My ideal solution would be for everyone to try stimulants, see if they notice a difference, and then take them if it makes their life better (and for all of this to be completely legal).

Of course, we’d inform people about the possible side effects like irritability, insomnia, fast heart rate, and high blood pressure – then we’d let them decide for themselves if the benefit was worth the side effects.

I’m also in a weird social bubble of unusually high conscientiousness and openness-to-experience[6] people where almost everyone will read at least Scott’s post about the risks of Adderall before trying drugs, and almost no one would even consider taking 25 pills at once. This post is probably redundant for a quarter of that social bubble who have already investigated stimulants, but probably another quarter should check whether stimulants help them.

I know my vision is too optimistic (probably because of that weird social bubble), and we need some gatekeeping to avoid abuse. And obviously, doctors and society don’t quite agree. They have extra hoops you’ll need to jump through.

But if you’re a sensible person just trying to optimize your productivity, and you haven’t tried stimulants, maybe check you aren’t typical-mind-fallacying yourself out of a helpful tool?


Footnotes:

[1] Tip, the first answer probably doesn’t indicate ADHD. The second one is ambiguous but might, and the last answer sure sounds like ADHD.

[2] The typical mind fallacy is the mistake of assuming other people's experiences are similar to your own.

[3] This analysis and this analysis of US federal data found that 11% and 9.8% respectively of kids had been diagnosed with ADHD by a doctor. UpToDate, a well-trusted database of medical reviews for doctors, estimates that between 9 and 15 percent of school-aged children have ADHD. Meanwhile, this meta-analysis found that 6.7% of adults have ADHD, and UpToDate estimates 4.4%. 

[4] It seems to be a talking point on the internet that “ADHD meds don’t help if you don’t have ADHD,” but the limited studies we have on stimulant’s’ effects on non-ADHD populations don’t support this claim. This review focuses on the risks of misuse, but if you read the section “Effects of stimulants on cognition in individuals without ADHD,” all of the studies show neutral or positive effects, including on memorization tasks, working memory, cognitive control, and even creativity, though often with a smaller effect than for more impaired people.

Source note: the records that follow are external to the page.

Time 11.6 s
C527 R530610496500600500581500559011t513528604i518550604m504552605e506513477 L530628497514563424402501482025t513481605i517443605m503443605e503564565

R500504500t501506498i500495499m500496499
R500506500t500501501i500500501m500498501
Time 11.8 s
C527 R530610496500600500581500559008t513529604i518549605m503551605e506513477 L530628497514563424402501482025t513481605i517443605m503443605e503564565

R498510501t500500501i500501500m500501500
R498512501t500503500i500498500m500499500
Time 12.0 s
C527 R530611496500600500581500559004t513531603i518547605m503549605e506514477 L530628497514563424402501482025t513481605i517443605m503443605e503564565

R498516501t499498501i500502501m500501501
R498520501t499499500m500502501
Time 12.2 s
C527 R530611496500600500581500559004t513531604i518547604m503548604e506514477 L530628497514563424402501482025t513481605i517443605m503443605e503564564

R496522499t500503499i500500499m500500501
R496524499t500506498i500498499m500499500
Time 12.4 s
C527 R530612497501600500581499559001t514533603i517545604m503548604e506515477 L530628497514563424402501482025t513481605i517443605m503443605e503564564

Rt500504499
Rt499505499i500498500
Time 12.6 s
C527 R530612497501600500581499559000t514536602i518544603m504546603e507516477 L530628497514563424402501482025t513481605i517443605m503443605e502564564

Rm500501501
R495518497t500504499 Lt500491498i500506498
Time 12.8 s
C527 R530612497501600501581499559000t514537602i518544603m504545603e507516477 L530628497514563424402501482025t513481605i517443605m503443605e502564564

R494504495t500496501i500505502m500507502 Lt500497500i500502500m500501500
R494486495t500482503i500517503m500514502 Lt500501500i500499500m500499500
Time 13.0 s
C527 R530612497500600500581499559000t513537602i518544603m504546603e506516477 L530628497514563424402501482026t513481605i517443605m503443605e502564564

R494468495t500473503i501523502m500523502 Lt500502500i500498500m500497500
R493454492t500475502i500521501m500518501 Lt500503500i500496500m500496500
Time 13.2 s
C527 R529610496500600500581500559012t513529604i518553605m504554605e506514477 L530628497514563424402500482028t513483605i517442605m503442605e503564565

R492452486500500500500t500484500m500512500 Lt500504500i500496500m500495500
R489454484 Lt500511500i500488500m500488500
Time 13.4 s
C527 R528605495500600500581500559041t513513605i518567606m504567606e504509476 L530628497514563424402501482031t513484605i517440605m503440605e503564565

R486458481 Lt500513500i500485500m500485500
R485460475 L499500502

[5] These doctors say it’s important that you had symptoms as a child, since current diagnostic criteria mostly say that you can’t develop ADHD as an adult. I’m confused by this, since there seems to be growing research that many people have ADHD as adults who didn’t have symptoms as kids. It’s possible that this will change in the future, similarly to how diagnostic criteria used to say you could not have both ADHD and autism, then changed when new research showed this was incorrect.

[6] Conscientiousness and openness to experience are two of the Big Five personality traits, and I expect being high on both to correlate with being cautious but willing to try potentially helpful medication.